Затылочные связки и гипоксически-ишемическая энцефалопатия (ГИЭ) могут вызывать судороги у новорожденных

Виды изъятий

Существует несколько способов классификации неонатальных припадков, но это некоторые общие категории (3):

Легкие припадки : Легкие припадки часто трудно увидеть.Когда ребенок испытывает приступ этого типа, могут наблюдаться некоторые движения велосипедного типа, фиксация взгляда или повторяющиеся движения лица. На этот тип припадков приходится около 50 процентов всех припадков у новорожденных.
Клонические припадки : Клонические припадки у младенцев обычно характеризуются ритмическими подергиваниями. На этот тип припадков приходится около 25% всех припадков у новорожденных.
Миоклонические припадки : Миоклонические припадки могут включать быстрые или неритмичные подергивания, которые могут быть похожи на рефлекс Моро.Эти припадки могут быть связаны с серьезным поражением головного мозга, хотя у некоторых здоровых младенцев во сне наблюдаются миоклонические движения. Миоклонические судороги составляют около 20 процентов всех неонатальных судорог.
Тонические припадки : Тонические припадки вызывают устойчивые сокращения. Они могут возникать, когда младенец бодрствует или спит. Тонические припадки составляют около пяти процентов неонатальных припадков.

Диагностика судорог после рождения

Первичным диагностическим тестом для подтверждения судорожной активности и определения местоположения пораженного мозга является электроэнцефалограмма (ЭЭГ).При проведении ЭЭГ к голове ребенка прикрепляют электроды. Электроды считывают электрическую активность мозга и показывают изменения, происходящие с течением времени. Результаты отображаются на экране, а также на распечатанных полосах.

Другие признаки родовой травмы

Судороги после родов — один из признаков родовой травмы, но не единственный. Следующие признаки также могут вызывать беспокойство и требовать дальнейшего расследования:

После родов ребенок имеет бледный или голубой окрас
У ребенка проблемы с дыханием после родов
Частота сердечных сокращений ребенка ненормальная примерно во время рождения
Ребенку требуется реанимация, чтобы помочь восстановить дыхание или частоту сердечных сокращений
У ребенка низкий балл по шкале Апгар через одну минуту и / или через пять минут после рождения
У ребенка ненормальные показатели газов в пуповинной крови
Ребенок вялый или вялый
Ребенок испытывает трудности с кормлением или не интересуется им
У ребенка странные движения лицом, руками или ногами
Ребенок предпочитает одну сторону тела

Есть ли у меня случай неонатального припадка?

Во избежание судорог после родов весь медицинский персонал должен строго соблюдать стандарты ухода.Во время схваток и родов необходимо тщательно наблюдать за матерью и ребенком, и необходимо проводить надлежащее пренатальное тестирование, чтобы избежать состояний, вызывающих судороги после рождения, таких как ГИЭ и инфекция. Несоблюдение надлежащего наблюдения за матерью и ребенком и соблюдение стандартов ухода является медицинской халатностью. Если врач не может распознать признаки того, что у ребенка есть или могут быть судороги после рождения, а судороги и их основные причины остаются без лечения, это медицинская халатность.
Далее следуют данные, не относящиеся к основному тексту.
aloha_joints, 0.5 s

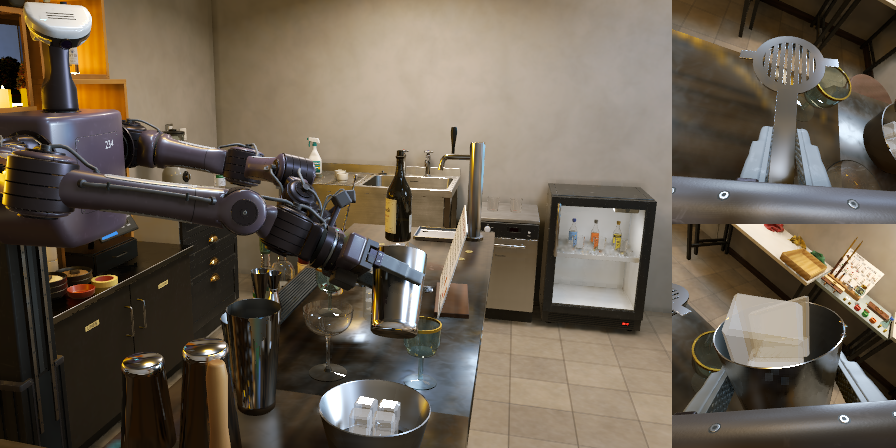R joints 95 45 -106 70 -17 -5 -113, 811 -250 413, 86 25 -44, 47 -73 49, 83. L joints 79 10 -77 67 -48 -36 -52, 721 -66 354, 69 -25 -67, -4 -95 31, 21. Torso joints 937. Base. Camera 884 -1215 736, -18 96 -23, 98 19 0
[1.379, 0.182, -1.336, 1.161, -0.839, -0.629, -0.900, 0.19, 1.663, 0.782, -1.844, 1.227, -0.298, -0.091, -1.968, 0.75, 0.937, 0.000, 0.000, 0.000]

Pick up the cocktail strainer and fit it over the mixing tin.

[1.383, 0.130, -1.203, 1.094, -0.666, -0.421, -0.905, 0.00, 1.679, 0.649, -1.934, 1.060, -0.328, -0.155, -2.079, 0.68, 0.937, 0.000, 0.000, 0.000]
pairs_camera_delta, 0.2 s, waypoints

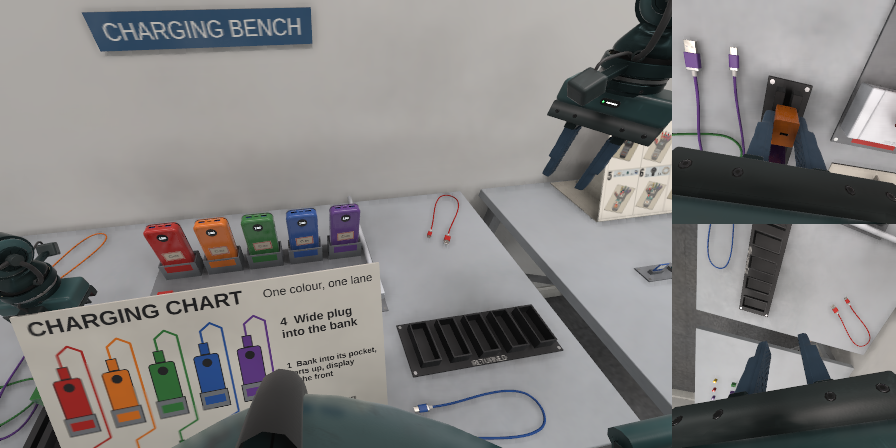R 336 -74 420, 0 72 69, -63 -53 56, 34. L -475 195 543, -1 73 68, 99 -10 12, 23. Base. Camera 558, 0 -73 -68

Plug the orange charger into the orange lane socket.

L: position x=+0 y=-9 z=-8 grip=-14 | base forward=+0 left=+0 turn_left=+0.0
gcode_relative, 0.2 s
Если вашему ребенку был поставлен диагноз ГИЭ и / или судороги после рождения, анализ медицинских записей может определить, сыграла ли небрежность роль в причинении травмы.Отмеченные наградами поверенные по травмам при родах в юридических центрах ABC имеют опыт ведения дел о родовых травмах и конфискациях для клиентов по всей стране и могут помочь вашей семье получить компенсацию, которую вы заслуживаете. Клиенты ничего не платят в течение всего судебного процесса, если мы не выиграем их дело, и вы можете связаться с нами, даже если вы еще не уверены, хотите ли вы подать в суд. Пожалуйста, свяжитесь с нами любым способом, который вам больше всего подходит:

Бесплатный обзор корпуса | Доступно 24/7 | Никаких комиссий, пока мы не выиграем

Телефон (бесплатный): 888-419-2229
Нажмите кнопку Live Chat в своем браузере
Заполните нашу онлайн-форму для связи

Связанные ресурсы | родовые травмы и судороги после родов

Источники

Что вызывает эпилепсию и припадки? (п.д.). Получено 29 января 2019 г. с сайта https://www.epilepsy.com/learn/about-epilepsy-basics/what-causes-epilepsy-and-seizures

Кан, С. К., & Кадам, С. Д. (2015). Неонатальные судороги: влияние на исходы нервного развития. Границы педиатрии , 3 , 101.
Панайотопулос, К. П. (2005). Неонатальные судороги и неонатальные синдромы. В Эпилепсии: судороги, синдромы и управление . Оксфордшир: издательство Bladon Medical Publishing.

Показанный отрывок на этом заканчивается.